Malicious PDF Challenges
Cyber criminals are constantly evolving newer and newer tricks to bypass security scanners with their malicious creations. In this blog we will review one of these: a challenging PDF obfuscation that we have recently seen in a mass injection.
Our ThreatSeeker Network detected several hundred Web sites injected with an iframe where the payload Web site was located in Ukraine. When a user visits a legitimate Web site which was compromised by this threat, the browser automatically follows the injected iframe to a malicious site, downloading the PDF file. This then utilizes several vulnerabilities in the PDF viewer, infecting the computer silently which downloads further malware to the machine. Although Websense customers were already protected from this threat by our existing real-time analytics, we found it interesting to analyze the malicious PDF file in detail.

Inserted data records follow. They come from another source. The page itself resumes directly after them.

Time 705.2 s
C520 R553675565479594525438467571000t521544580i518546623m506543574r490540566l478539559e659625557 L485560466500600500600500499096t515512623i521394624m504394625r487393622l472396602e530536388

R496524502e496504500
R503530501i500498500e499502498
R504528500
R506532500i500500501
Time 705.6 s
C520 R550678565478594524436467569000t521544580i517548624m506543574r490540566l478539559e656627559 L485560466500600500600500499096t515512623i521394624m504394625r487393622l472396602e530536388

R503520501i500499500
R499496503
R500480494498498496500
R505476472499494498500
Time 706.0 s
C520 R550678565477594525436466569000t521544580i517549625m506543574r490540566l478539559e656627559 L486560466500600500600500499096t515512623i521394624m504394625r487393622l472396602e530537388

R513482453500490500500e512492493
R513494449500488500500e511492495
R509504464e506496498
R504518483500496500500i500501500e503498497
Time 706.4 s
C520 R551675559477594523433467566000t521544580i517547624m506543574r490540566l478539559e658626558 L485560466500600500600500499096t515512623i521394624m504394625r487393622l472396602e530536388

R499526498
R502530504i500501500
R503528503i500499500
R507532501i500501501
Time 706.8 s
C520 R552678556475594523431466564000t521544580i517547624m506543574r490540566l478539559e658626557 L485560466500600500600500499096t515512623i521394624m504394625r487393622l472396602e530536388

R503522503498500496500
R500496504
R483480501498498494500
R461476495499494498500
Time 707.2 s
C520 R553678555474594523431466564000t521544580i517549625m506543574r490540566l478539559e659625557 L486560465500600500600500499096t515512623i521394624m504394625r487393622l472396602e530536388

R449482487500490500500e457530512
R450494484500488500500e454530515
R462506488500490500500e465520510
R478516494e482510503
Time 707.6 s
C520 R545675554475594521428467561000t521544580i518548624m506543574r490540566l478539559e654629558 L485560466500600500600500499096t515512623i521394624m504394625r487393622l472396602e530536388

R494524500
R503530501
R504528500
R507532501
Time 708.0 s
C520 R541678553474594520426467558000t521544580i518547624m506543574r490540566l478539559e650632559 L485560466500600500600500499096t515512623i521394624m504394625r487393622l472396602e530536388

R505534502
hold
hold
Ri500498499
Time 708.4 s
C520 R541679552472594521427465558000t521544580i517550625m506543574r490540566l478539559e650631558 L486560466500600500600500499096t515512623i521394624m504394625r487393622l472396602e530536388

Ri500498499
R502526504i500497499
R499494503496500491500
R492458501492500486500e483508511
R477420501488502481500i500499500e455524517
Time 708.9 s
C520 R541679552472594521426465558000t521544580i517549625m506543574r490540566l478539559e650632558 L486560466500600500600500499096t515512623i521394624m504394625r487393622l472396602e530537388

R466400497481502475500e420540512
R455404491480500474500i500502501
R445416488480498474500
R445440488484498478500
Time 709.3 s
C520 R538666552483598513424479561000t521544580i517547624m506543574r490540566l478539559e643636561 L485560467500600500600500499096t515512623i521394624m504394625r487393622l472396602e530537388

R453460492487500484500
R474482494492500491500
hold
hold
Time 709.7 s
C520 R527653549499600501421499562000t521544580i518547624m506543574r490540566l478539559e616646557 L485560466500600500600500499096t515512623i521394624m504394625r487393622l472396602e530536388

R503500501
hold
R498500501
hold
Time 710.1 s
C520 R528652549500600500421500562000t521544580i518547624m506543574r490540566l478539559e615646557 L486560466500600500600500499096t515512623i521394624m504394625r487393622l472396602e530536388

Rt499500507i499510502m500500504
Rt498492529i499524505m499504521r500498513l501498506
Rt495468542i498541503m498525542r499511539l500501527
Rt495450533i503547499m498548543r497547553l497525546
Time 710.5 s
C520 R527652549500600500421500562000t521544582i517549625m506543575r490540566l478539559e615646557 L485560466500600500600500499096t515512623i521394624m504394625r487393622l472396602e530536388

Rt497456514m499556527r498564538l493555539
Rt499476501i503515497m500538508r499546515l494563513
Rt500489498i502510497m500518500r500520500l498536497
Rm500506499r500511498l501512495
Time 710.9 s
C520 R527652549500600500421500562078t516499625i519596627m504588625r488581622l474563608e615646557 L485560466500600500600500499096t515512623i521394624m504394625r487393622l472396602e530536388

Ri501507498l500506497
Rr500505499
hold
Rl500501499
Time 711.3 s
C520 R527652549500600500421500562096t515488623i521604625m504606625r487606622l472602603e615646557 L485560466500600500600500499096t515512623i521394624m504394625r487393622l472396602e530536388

The first thing we can see in the PDF file is that it has several small JavaScript streams inside:
In fact these scripts belong together, as the main JavaScript object suggests:
/Names [(42a0e) 12 0 R (140) 14 0 R (57) 16 0 R]
Without too much confusion here we can easily see that there are references to objects 12, 14 and 16. That tells the PDF reader that the content of the JavaScript has been split up into three objects; therefore we need to concatenate them together to see the entire script at once.
After this all we need to do is to tweak the code a bit so it can be analyzed by a human. The steps we have taken were only a few easy modifications, including indenting, otherwise known as beautifying the code. That simple step made the code generally readable but still it was hard to understand how it works - partly because the script was injected with junk code fragments that were irrelevant to the algorithm itself and the only reason the fragments were there was to make the code difficult to read. After removing these, the code shrank to half the size and was much easier to understand. There was only one small final step left: to analyze each of the procedures there and rename obfuscated variable and function names to relevant ones. It only took a few minutes, and the result was this:
From this point we can see the two API calls, getPageNumWords and getPageNthWord. The first one is used to determine the number of words in a PDF page, while the latter one picks up a word from the page. We can clearly see therefore that this JavaScript code makes operations with the words used in the PDF document, but why would it do that?
To understand better we need to examine an another PDF object stream, the page content:
It might look a bit cryptic at first glance, but for the sake of simplicity it is enough to know that it only sends some rendering information to the PDF viewer and then after the 'Td' tag inside the brackets we can see the text content itself. We are interested only in the text, as we do not need to know how it would be displayed. As we can see, it contains loads of short words, each one of which is basically a three or four digit hexadecimal number. The algorithm shown above tells us that it uses only the last two digits from each one of these numbers, so we need only those for a successful de-obfuscation. Also easy to spot in the decoder is that it uses a lightweight decryption routine to get back the clear content of the encrypted stream.
Now that we know enough let's decode it! We ended up revealing this code:
From this point we can clearly see the obvious malicious content. Our malicious PDF sample utilizes several different vulnerabilities which have suffered exploit attempts with a shellcode sprayed all over the heap.
By the time of writing the malicious PDF was detected only by four antivirus products, according to VirusTotal:
The shellcode downloads a trojan which also had a poor detection rate:
As we can see from this example, obfuscation techniques are always changing and bad guys are always challenging our engines. Unlike traditional obfuscation methods, with this one it is not enough just to load a single JavaScript stream from the PDF file: you need all three of them, and even the text content needs to be processed for a full de-obfuscation. Here at Websense Security Labs, therefore, we are constantly monitoring the latest tricks and improving our technologies accordingly to provide the best protection to our customers.